How Long Does It Take To Create An Index?

#postgres #sql

A recent tweet asked the following question.

Does anybody know how long it should take to create an index of two integer columns with approximately 110 Million records in the DB? #postgres #postgresql #NotAnDBA

Let's put together an experiment. Create a table with 2 columns populated with 110,000,000 million rows. Each column has a random integer value.

Use the command line psql client that’s included with PostgreSQL to create the index.

To see how long the CREATE INDEX statement will take toggle \timing from psql.

CREATE TABLE t (
    a INTEGER,
    b INTEGER
);

-- Populate 110,000,000 million records
INSERT INTO t(a,b)
SELECT
  (RANDOM() * 1000)::INT,
  (RANDOM() * 1000)::INT
FROM GENERATE_SERIES(1, 110000000) seq;

-- Confirm 110,000,000 records
SELECT COUNT(*) FROM t;
   count
-----------
 110000000

Enable timing to collect the duration of running the CREATE INDEX statement.

-- turn timing on
\timing
Timing is on.

-- Create index "t_a_idx" on table "t" on the "a" column
CREATE INDEX t_a_idx ON t (a);

Time: 52348.022 ms (00:52.348)

Answer

In this test, it took about 52 seconds to create the index.

Test Environment Details

Tested on a M1 MacBook Air with 16GB RAM.
The table has no sequences, constraints, or other indexes
Vacuum was running but was cancelled when the CREATE INDEX started according to the postgresql.log.
No other queries were running on the table.

This post is intended to be a demonstration of how to conduct this sort of experiment on your own and some of the factors that contribute to the time needed for index creation.

The best way to answer questions like this is to create a test on your own server instance or using a separate disconnected instance made from a snapshot.

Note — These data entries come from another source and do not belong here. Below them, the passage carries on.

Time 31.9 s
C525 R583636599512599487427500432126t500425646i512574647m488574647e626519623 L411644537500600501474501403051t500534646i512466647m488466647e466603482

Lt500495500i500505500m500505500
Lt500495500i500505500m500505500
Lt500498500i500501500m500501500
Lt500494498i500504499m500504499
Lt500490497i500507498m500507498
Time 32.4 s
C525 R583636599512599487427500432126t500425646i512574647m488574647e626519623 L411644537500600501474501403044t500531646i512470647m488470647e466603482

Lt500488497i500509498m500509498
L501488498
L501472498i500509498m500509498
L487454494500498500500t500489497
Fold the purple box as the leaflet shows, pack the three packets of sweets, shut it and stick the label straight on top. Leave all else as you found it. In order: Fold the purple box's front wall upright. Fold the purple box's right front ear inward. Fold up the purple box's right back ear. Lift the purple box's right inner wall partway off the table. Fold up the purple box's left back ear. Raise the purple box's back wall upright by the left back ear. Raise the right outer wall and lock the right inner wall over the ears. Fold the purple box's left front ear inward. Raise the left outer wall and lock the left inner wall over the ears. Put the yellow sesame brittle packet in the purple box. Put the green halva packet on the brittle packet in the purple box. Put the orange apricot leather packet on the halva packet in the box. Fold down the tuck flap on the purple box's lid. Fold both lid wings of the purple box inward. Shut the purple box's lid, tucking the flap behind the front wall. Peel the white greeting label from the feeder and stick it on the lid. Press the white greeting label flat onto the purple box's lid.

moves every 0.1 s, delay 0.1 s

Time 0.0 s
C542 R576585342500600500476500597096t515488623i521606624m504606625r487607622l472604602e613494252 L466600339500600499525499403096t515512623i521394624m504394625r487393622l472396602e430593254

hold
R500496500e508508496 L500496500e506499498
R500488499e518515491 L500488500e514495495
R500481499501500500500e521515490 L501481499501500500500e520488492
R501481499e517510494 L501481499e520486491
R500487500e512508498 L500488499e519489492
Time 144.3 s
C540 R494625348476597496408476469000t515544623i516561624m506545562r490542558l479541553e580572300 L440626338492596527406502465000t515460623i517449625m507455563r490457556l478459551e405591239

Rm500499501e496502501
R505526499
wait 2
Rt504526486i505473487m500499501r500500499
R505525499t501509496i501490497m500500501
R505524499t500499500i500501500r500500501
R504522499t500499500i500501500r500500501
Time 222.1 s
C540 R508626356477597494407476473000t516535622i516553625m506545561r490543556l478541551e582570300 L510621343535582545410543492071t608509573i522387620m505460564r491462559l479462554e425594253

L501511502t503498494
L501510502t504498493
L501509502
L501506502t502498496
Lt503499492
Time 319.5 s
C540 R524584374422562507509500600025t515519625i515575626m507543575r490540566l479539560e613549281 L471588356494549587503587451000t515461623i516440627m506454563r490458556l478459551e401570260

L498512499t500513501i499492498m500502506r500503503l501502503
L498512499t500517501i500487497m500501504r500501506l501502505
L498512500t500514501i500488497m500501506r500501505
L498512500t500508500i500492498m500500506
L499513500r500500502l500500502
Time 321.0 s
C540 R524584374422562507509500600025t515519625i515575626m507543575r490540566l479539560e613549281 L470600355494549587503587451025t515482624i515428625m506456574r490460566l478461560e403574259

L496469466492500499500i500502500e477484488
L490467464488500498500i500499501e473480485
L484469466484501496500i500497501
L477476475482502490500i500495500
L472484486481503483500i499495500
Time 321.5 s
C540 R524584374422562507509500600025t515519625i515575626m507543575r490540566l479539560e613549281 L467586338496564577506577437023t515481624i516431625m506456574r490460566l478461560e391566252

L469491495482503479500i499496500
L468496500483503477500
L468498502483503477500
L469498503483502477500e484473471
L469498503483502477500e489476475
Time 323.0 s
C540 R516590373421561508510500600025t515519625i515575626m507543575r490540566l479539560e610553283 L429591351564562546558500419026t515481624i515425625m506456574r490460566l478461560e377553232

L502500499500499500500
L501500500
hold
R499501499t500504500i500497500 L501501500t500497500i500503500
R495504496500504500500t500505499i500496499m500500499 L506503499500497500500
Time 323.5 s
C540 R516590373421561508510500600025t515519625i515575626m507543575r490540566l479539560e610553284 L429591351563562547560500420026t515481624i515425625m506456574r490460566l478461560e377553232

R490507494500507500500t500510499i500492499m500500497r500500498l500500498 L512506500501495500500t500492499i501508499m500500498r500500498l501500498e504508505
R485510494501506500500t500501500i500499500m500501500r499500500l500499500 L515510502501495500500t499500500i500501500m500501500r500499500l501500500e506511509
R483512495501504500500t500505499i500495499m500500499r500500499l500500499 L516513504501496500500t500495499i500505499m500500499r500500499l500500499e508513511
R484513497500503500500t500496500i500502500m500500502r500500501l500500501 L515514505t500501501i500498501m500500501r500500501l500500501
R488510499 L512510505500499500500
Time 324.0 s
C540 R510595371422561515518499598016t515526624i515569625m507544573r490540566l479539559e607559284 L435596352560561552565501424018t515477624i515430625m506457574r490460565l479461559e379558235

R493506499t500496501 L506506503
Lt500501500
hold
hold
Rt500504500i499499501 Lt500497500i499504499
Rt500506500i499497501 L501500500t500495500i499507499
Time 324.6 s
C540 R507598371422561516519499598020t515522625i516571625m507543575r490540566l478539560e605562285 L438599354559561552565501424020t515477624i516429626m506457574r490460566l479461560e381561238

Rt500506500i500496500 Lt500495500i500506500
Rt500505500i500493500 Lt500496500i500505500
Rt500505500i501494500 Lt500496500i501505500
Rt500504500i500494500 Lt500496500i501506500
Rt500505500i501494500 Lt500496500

In a production system with live queries, use the CONCURRENTLY keyword when creating indexes. While this lengthens the time to create the index, it avoids blocking concurrent write operations.

Collect timing info

This experiment could be considered a best case scenario for my machine. The data was loaded into a minimal set of pages, with inserts and no updates or deletes. There were no other queries or background processes running.

A best case scenario gives us a starting point, but the best way to answer this question will be to try this out on your system. Good luck!